Pop CultureOctober 24, 2017

What’s the deal with the alt-right stickers at Lyttelton’s Wunderbar? (UPDATED)

feature

Christchurch’s Wunderbar in Lyttelton attracted fury today after a refugees advocate posted a photograph which seems to run counter to its ‘nice people only’ slogan. Henry Oliver called to ask what they were up to.

Last night, Murdoch Stephens of Double the Quota, a refugee advocacy group, posted a photo of Wunderbar, a Lyttelton bar and music venue, on Twitter. The photo (below) shows a “Trump: Make America Great Again” sticker next to a “Refugees Welcome” sticker which appears to have been amended by hand to read “Refugees NOT Welcome”.

The tweet gained attention throughout the day, sparking debate over whether it was xenophobic to allow such stickers in a bar and even to what extent Christchurch can be generalised as racist.

I remember from visiting the bar and venue several times in the mid-00s that it used to house a foosball table in which Jews competed against Nazis (or were they German officers? I can’t remember exactly; it doesn’t exactly matter).

So when the bar opened this evening, I called to ask whether the bar’s owner or management were, in fact supporters of Trump and opposers of refugees. I talked to the bar manager who didn’t want to be named and told me that the bar’s owner Andrew Bishop was away and unavailable for comment. He told me there was a Trump sticker but denied that there was a Refugees NOT Welcome sticker.

No? I asked.

“No! Photoshop, mate,” he said dismissively.
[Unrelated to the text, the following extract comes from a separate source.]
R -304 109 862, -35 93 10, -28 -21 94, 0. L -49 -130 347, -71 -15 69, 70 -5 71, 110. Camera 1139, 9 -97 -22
He didn’t answer when asked whether he was a Trump supporter. “It’s a bar! It’s for conversation. It doesn’t make anybody a supporter of anything.”
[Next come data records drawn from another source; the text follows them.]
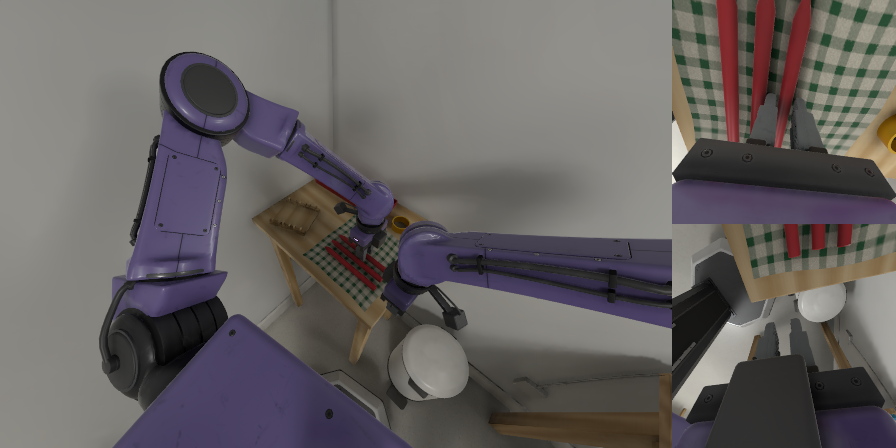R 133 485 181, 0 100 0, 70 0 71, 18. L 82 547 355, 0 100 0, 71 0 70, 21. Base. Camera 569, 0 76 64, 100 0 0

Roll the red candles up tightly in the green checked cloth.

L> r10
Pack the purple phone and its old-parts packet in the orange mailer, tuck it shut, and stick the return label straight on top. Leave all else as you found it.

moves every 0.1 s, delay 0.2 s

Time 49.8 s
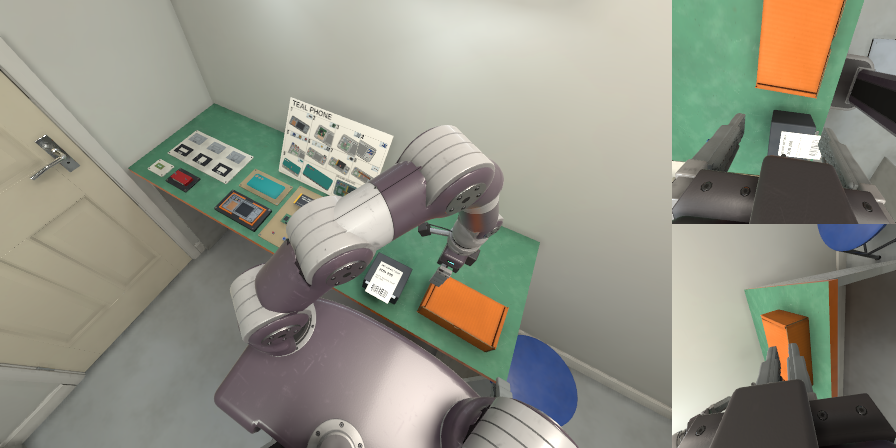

“There’s doll’s heads, there’s bloody evil crosses, there’s art work, there’s all sorts here, mate.”

I asked whether he or the owner were supporters of, or affiliated with, any Trumpian politics or ideology.

“It’s part of the whole bar,” he said. “You can’t put an affiliation behind people like that. Everybody’s welcome in this bar. Everybody. Every single person in the universe. It’s a port town, there’s sailors, there’s every single race you can think of speaking every single language here, sometimes cross-dressers. Everything, all at once.”

That didn’t seem compatible with their old bar game. “What about the jews versus Nazis foosball table, is that still there?”.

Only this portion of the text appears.